The point here is that any system possessing capabilities that don’t contribute to its effectiveness is actually LOSING effectiveness because it is wasting resources on those unnecessary capabilities.
Now let’s apply this principle to the concept of a systems ability to change in response to changes in its environment. Let’s consider three different environments (Blue, Green, and Red) with three different rates of change in some important variable, such as temperature or rainfall:
The Blue environment is stable; it is not changing. The Green environment changes slowly, and the Red environment changes rapidly.
Now consider two animal species, which I’ll call Dots and Dashes. The Dots are capable of handling slow change, while the Dashes have faster ability to change. However, we must remember that the Dashes’ feature allowing rapid change consumes more resource than the Dots' feature allowing only slower response to changes in the environment.
Thus, the Dots will outperform the Dashes in the Blue environment, because they’re wasting less resource. But in the Green environment, the Dots will not be able to keep up with change, and they’ll go extinct, while the Dashes will have no problem coping with the Green rate of change. But in the Red environment, change will come too fast for even the Dashes, and they’ll go extinct.
But now consider the situation that technological civilizations face, in which the rate of change itself changes:
In this situation, both the Dots and the Dashes are doomed to extinction. No matter how adaptable the Dashes are, they must eventually face a rate of change greater than they can handle.

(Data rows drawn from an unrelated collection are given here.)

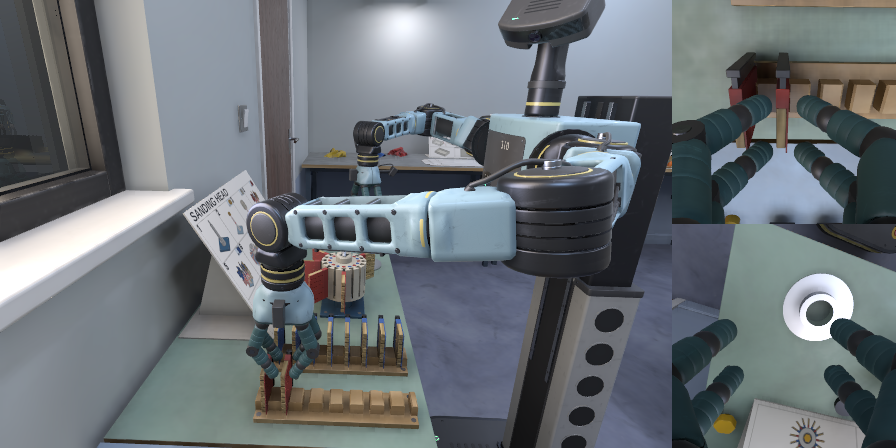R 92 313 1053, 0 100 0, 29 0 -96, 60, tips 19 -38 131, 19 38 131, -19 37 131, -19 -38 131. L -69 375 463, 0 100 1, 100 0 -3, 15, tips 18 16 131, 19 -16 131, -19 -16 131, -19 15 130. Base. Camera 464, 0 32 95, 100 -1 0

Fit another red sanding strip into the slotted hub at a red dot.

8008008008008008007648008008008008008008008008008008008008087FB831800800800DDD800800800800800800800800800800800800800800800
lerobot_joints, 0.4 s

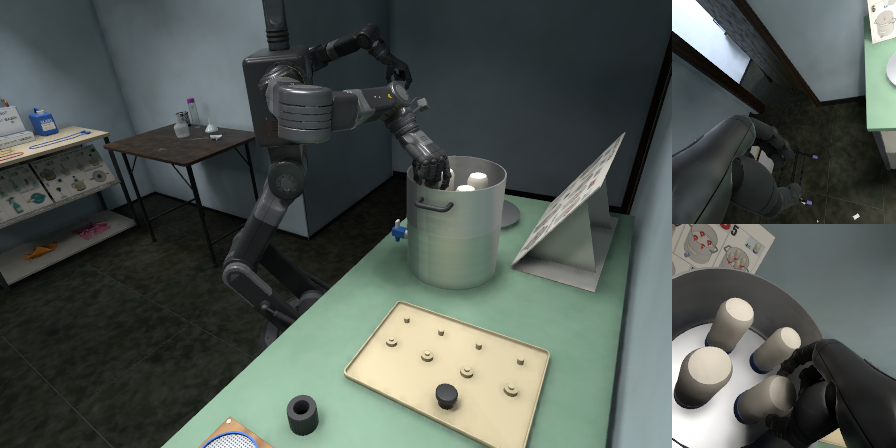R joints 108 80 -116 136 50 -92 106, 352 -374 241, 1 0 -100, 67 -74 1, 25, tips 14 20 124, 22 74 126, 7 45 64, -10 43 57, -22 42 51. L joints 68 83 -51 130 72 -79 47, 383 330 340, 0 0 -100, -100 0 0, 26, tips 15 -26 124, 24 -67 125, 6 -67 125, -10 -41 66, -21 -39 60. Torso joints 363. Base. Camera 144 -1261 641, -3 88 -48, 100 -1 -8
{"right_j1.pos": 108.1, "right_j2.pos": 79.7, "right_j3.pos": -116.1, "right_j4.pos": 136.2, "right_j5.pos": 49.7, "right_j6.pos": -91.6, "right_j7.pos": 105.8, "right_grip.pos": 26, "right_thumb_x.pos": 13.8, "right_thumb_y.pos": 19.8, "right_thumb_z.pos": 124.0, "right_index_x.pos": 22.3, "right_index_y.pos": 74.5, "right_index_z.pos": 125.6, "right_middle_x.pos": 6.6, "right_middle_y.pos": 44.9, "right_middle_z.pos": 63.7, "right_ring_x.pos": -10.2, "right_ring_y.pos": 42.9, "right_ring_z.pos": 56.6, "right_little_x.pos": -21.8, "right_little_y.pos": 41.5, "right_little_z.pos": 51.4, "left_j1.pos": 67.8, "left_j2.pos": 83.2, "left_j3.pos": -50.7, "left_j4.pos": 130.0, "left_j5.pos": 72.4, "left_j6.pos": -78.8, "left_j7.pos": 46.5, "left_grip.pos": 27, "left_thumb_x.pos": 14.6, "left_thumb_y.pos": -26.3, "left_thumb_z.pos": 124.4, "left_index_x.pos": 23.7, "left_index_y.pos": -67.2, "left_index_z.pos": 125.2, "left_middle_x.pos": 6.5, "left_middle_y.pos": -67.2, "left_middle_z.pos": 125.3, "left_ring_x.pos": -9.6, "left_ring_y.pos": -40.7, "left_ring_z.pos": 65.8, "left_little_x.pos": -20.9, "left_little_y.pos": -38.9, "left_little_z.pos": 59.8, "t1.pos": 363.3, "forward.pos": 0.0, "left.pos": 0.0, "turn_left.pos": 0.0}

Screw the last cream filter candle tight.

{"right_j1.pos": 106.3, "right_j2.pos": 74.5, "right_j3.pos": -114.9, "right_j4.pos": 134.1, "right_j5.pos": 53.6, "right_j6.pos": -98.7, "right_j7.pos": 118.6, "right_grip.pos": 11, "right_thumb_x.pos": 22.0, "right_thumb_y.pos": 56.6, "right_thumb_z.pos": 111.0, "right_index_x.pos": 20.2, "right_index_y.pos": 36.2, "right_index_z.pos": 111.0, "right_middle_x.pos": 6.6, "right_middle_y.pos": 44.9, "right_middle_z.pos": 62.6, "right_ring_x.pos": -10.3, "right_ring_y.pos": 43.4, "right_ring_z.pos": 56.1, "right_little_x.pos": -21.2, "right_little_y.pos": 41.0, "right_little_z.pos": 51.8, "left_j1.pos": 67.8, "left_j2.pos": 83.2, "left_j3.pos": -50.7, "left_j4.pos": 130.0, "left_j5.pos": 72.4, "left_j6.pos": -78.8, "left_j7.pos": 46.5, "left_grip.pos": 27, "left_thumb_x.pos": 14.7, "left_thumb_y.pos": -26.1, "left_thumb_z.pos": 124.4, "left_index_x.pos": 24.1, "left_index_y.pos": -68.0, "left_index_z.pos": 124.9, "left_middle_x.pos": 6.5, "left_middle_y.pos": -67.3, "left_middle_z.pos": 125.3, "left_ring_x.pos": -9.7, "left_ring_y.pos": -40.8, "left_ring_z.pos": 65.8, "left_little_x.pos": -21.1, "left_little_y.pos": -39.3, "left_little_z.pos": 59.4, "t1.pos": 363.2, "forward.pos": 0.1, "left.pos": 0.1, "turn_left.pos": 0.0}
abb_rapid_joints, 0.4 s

Ah, but what if there were another species whose ability to change was itself changeable? What if, for example, it had cells that had natural mutation rates that could be increased or decreased as needed? That’s certainly conceivable, but I don’t think it’s plausible, because systems cannot foresee the future. Suppose that you have a species that is adapted to its environment. Then a mutation comes along that enables this powerful new “variable mutation rate” capability. How would that mutation benefit its owner? If the rate of change of the environment is fairly stable, then the “variable mutation rate” mutation would be a burden on the species, and would end up disappearing from the gene pool.